Omega-3 Yağ Asitleri
Omega 3 vücutta üretilemeyen ve mutlaka dışarıdan alınması gereken bir besin maddesidir. Omega-3, gebelik öncesi kullanıldığında anne ve bebeğin bağışıklığını kuvvetlendirmeye yardımcı olur, bebeğin organlarının oluşumunu ve gelişimini destekler. Omega-3 açısından zengin besinlerin tüketimi ya da takviye alarak bu dönemde vücudun ihtiyacı karşılanmalıdır. Somon, uskumru, sardalya gibi yağlı soğuk su balıkları, keten tohumu, chia tohumu, ceviz, semizotu, soya fasulyesi ve avokadoda bulunur.
E vitamini
Bu vitamin gelişmekte olan yumurta hücresinin etrafındaki sivida bolca bulunduğundan vücuttaki eksikliği üreme potansiyeli üzerinde olumsuz etkiye sahiptir. Benzer şekilde eksikliğinin farelerde fertiliteyi olumsuz etkilediği labovatuar deneylerinde gösterilmiştir.
Erkeklerde ise E vitamininin sperm kalitesini arttırdığı bilinmektedir.
Güçlü bir anti oksidan olan E vitamini hem erkekler hem de kadınlar için üremenin yanısıra genel sağlık açısından da son derece önemlidir.
B vitaminleri
Tüm B grubu vitaminler yumurtlama işlemini kolaylaştıran maddelerdir.

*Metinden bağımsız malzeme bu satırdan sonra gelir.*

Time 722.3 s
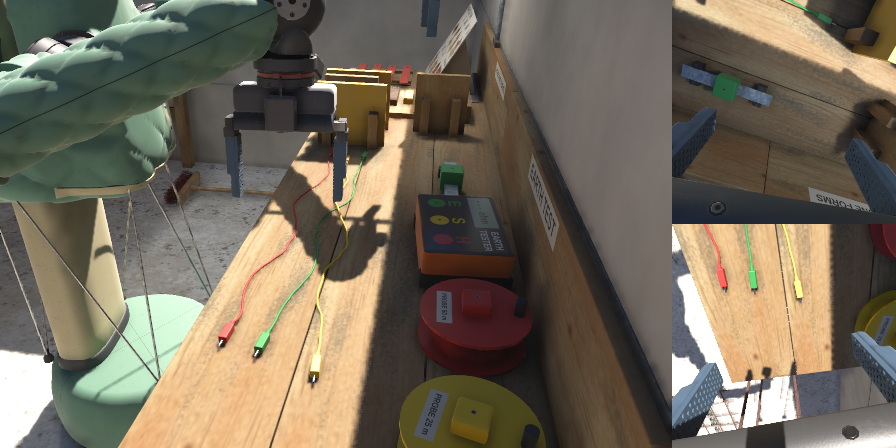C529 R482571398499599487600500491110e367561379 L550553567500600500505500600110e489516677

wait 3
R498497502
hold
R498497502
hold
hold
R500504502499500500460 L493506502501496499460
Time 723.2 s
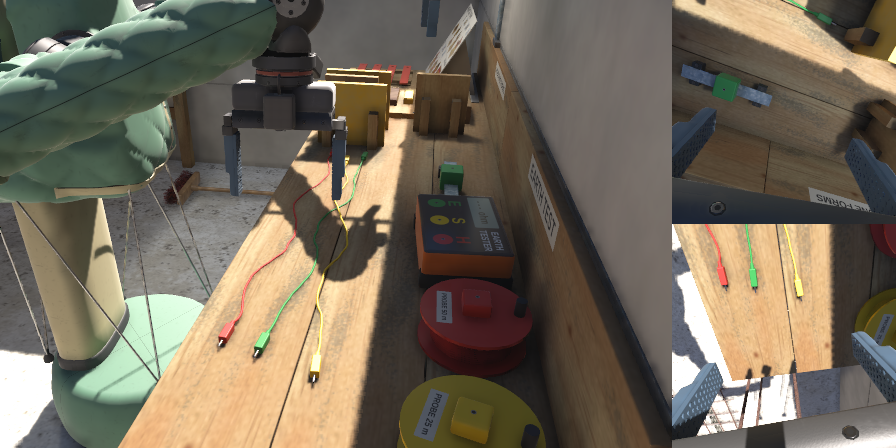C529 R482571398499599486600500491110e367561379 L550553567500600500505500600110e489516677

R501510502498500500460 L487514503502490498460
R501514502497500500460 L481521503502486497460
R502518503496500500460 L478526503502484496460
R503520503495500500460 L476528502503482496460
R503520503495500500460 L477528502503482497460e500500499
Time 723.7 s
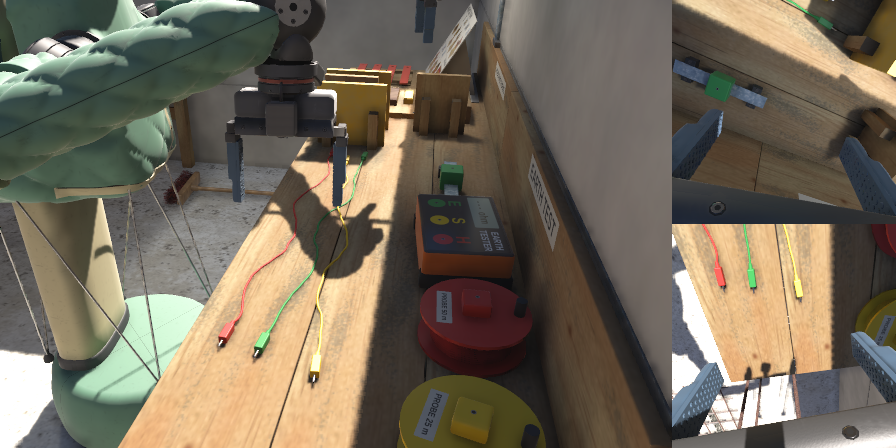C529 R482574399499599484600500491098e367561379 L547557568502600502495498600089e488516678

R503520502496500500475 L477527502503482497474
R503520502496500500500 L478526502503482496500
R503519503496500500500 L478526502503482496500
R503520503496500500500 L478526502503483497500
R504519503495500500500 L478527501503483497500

Özellikle B6 vitamini gebeliği yerinde tutan ana madde olan ve düşüklerin ve erken doğumların engellenmesi amacıyla sıklıkla reçete edilen progesteron hormonunun kandaki doğal düzeyinin artmasına yardım eder. Muz, fıstık, ay çekirdeği, yeşil sebzeler, baklagiller (nohut, mercimek, fasulye), hayvansal gıdalar (et ve et ürünleri, yumurta, peynir, süt, yoğurt), deniz ürünleri (ahtapot, somon, ton balığı) ve kuru yemişlerde bulunur.
Çinko
Bebek sahibi olmak isteyen erkekler için çinko çok önemlidir çünkü hem sperm hareketliliğini hem de sperm kalitesini arttırmada ciddi etkisi vardır. Çinko kadınlar için de önemli bir mineraldir. Hamile kalmak çoğu kadın için çok zor değildir ancak hem ilk defa bebek sahibi olmaya çalışanlarda hem de bunun için bir süredir uğraşan ve tedavi alanlarda beslenme şekli ve önerileri yardımcı olabilir. Kırmızı et, kabak çekirdeği, fındık, fasulye, süt ürünleri, tahıllar, ıstakoz, yengeç ve istiridye çinko bakımından oldukça zengindir. Ancak istiridye gibi deniz ürünleri tüketilecek ise iyi pişirilmesi gerekir.
A Vitamini
A vitamini, yağda eriyen bir vitamin olup, karaciğerde depolanır. Bebeğinizin embriyonik gelişimi, hücre büyümesi, göz, kalp ve kulak gelişimi için önemlidir. Ayrıca sağlıklı bir cilt, iç zarlar, enfeksiyonlara dayanıklılık, kemik gelişimi ve yağ metabolizması için de gereklidir. Bu çok önemli fitobesin hormonların düzenlenmesine yardımcı olur. Havuç, kavun, balkabağı, tatlı patates, ıspanak, brokoli, lahanada bulunur. Yüksek dozlarda almanın zararları akılda mutlaka tutulmalı.